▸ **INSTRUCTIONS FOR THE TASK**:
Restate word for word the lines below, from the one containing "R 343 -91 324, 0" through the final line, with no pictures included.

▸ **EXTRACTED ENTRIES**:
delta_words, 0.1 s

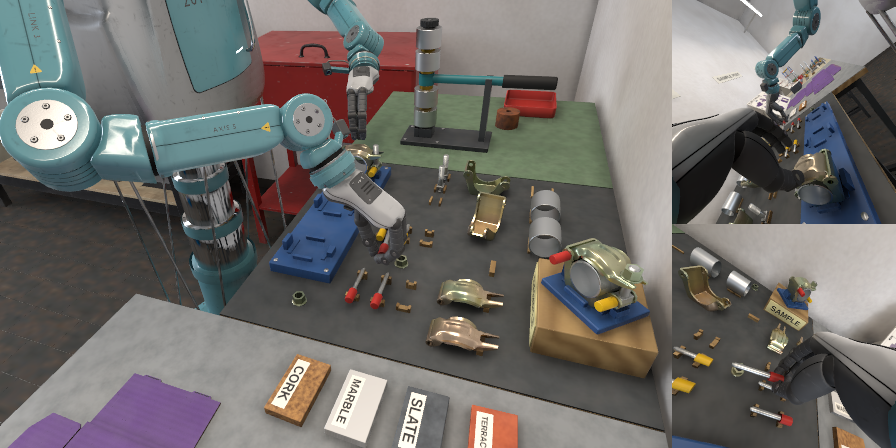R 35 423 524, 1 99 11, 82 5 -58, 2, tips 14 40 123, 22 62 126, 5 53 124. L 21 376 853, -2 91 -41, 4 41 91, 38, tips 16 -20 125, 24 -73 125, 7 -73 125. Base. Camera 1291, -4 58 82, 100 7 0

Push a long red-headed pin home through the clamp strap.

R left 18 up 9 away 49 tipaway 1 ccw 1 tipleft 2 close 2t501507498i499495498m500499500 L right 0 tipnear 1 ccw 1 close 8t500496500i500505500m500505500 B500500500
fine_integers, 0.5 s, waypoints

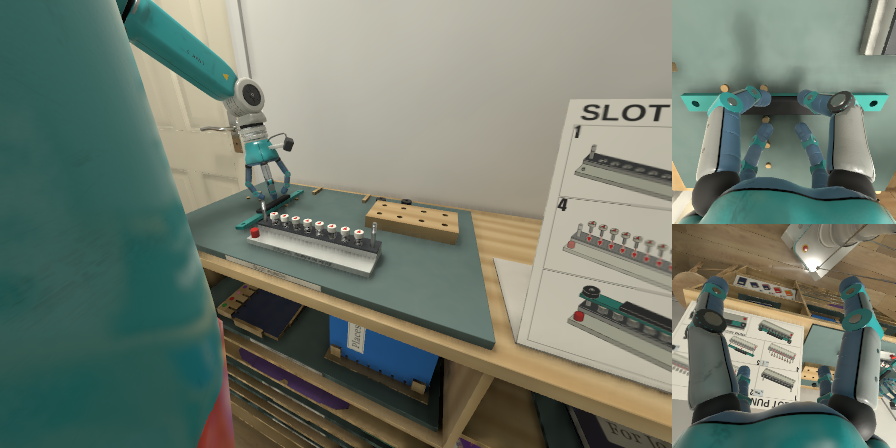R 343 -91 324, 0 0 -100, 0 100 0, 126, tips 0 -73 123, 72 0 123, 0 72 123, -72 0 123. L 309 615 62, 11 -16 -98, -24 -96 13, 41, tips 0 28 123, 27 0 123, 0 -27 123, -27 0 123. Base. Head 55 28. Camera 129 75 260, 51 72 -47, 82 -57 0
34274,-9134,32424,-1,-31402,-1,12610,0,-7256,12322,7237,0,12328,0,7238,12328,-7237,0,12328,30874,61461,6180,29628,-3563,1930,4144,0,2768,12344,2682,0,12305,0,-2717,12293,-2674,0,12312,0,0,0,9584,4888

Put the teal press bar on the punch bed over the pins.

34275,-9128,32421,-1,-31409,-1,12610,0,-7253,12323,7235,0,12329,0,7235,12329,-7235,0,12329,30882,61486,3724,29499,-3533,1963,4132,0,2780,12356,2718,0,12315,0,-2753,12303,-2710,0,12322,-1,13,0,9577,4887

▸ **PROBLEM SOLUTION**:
R 343 -91 324, 0 0 -100, 0 100 0, 126, tips 0 -73 123, 72 0 123, 0 72 123, -72 0 123. L 309 615 62, 11 -16 -98, -24 -96 13, 41, tips 0 28 123, 27 0 123, 0 -27 123, -27 0 123. Base. Head 55 28. Camera 129 75 260, 51 72 -47, 82 -57 0
34274,-9134,32424,-1,-31402,-1,12610,0,-7256,12322,7237,0,12328,0,7238,12328,-7237,0,12328,30874,61461,6180,29628,-3563,1930,4144,0,2768,12344,2682,0,12305,0,-2717,12293,-2674,0,12312,0,0,0,9584,4888

Put the teal press bar on the punch bed over the pins.

34275,-9128,32421,-1,-31409,-1,12610,0,-7253,12323,7235,0,12329,0,7235,12329,-7235,0,12329,30882,61486,3724,29499,-3533,1963,4132,0,2780,12356,2718,0,12315,0,-2753,12303,-2710,0,12322,-1,13,0,9577,4887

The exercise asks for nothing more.